Inmiddels heeft Minister Koolmees aangegeven de invoering van het artikel omtrent payrollpensioen uit te stellen tot 1 januari 2021. Er zitten nog te veel haken en ogen aan de uitvoering.
De vraag is ook hoe de nieuwe uitzend-cao van de ABU uitpakt? De ABU en NBBU werken hierin samen op hoofdlijnen.
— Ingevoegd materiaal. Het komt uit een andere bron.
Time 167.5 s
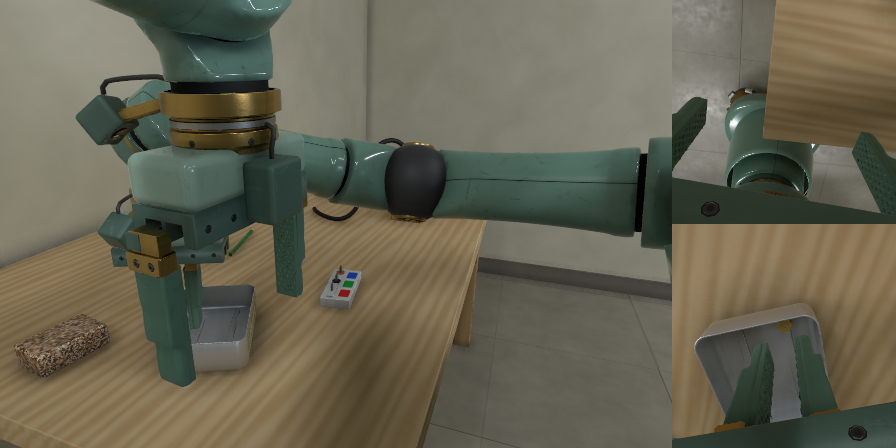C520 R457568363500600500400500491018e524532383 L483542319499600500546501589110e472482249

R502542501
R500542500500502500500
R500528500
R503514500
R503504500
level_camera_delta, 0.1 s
De vraag is hoe er ingespeeld gaat worden op de nieuwe wetgeving en of bijvoorbeeld payrolling in deze cao nog een plek krijgt?
Daarnaast werkt het kabinet aan een hervorming van het belastingstelsel, waarbij alle aftrekposten, waaronder de zelfstandigenaftrek, geleidelijk worden afgebouwd naar het basistarief. Minister Koolmees werkt aan een minimumtarief voor zelfstandigen. De beoogde invoeringsdatum is 1 januari 2021. De wetsmodule die onderscheid moet geven wie wel en wie geen ZZP’ er is zou begin volgend jaar gereed moeten zijn. Voor de zomer van dit jaar stuurt de minister een brief naar de Tweede Kamer met de handhavingsplannen voor de ZZP- wetgeving.
Daarnaast zal de aard van het contract bij de inwerkingtreding van de WAB moeten worden vermeld op de loonstrook. Om de premiedifferentiatie goed te kunnen uitvoeren zal er veel meer gegevensuitwisseling nodig zijn tussen het UWV en de Belastingdienst. Dit betreft een omvangrijke technische (ICT) operatie waarvan het de vraag is of dit allemaal realiseerbaar is per 1 januari 2020.
Kortom, het worden boeiende tijden! De advocaten van Lammers|Thijssen Advocaten Arbeidsrecht houden u van alle ontwikkelingen op de hoogte.